ISLAMABAD: Medicine prices in the country are likely to skyrocket following the imposition of an 18% sales tax in the wake of the federal government's decision to deregulate the prices of non-essential medicines. According to a The News report published on Tuesday, the move will allow pharmaceutical companies to set and sell the prices of medicines as per their will. "The government has proposed an 18% sales tax on medicines in the next budget on the recommendation of the International Monetary Fund (IMF) as part of a broader effort to rationalise tax policies and increase revenue," an official of the Ministry of National Health Services, Regulations and Coordination (NHS, R&C) told the publication.

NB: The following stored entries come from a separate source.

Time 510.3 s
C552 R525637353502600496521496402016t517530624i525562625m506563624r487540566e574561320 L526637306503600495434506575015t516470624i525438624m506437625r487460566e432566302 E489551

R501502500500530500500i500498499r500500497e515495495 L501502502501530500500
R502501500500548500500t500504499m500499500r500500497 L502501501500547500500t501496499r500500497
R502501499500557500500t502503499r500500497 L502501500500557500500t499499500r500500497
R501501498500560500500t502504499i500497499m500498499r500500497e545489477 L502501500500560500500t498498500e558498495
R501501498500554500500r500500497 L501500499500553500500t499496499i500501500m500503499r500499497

Authorities, the official added, have already deregulated the prices of thousands of medicines. Therefore, the prices of medicines will be out of the people's reach when combined with the 18% sales tax. The officials within the finance circles have claimed that the recommendation to impose an 18% sales tax is part of a set of measures suggested by the IMF to improve Pakistan’s fiscal health, which also includes bringing unprocessed food, petroleum products and stationery under the standard GST rate.
The Washington-based lender's recommendation for taxing medicines, however, comes at a time when the previous caretaker government had already deregulated medicine prices. It's move ended the Drug Regulatory Authority of Pakistan’s control over fixing prices and allowed pharmaceuti.